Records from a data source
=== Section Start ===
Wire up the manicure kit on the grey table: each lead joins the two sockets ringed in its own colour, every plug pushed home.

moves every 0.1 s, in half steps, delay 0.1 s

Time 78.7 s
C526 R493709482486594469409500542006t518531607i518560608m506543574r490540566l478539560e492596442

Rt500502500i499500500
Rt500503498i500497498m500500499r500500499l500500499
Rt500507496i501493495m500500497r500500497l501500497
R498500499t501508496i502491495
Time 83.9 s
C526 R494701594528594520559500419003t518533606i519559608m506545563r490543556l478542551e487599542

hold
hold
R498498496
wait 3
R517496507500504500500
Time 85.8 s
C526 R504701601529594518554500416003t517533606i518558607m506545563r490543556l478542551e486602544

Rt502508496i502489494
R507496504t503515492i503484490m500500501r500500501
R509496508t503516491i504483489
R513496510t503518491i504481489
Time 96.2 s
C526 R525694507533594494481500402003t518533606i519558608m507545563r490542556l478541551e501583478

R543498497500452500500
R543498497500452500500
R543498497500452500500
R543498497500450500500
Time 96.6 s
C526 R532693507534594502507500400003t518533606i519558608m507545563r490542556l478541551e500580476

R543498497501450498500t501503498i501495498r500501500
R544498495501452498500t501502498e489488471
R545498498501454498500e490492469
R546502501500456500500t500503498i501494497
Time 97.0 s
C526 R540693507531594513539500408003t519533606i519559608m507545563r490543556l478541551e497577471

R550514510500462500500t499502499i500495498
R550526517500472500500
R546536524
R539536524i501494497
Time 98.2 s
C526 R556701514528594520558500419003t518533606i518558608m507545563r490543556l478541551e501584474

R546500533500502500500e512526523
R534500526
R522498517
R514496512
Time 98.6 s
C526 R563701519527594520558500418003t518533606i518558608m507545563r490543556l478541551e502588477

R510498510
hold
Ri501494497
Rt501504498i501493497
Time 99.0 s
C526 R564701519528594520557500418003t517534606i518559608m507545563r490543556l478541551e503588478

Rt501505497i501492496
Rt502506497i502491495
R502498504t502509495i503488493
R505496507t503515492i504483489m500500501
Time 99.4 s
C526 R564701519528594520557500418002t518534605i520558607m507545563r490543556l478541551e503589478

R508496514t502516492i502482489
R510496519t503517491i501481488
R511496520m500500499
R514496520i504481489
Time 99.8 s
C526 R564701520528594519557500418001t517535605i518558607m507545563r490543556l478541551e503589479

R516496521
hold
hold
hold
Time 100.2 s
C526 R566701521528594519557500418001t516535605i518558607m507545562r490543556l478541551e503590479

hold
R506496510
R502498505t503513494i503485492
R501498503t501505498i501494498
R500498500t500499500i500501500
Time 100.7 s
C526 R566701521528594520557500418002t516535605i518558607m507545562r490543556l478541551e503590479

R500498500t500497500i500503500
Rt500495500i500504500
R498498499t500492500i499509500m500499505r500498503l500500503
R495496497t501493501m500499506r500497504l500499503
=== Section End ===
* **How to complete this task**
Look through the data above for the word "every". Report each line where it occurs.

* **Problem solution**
Wire up the manicure kit on the grey table: each lead joins the two sockets ringed in its own colour, every plug pushed home.
moves every 0.1 s, in half steps, delay 0.1 s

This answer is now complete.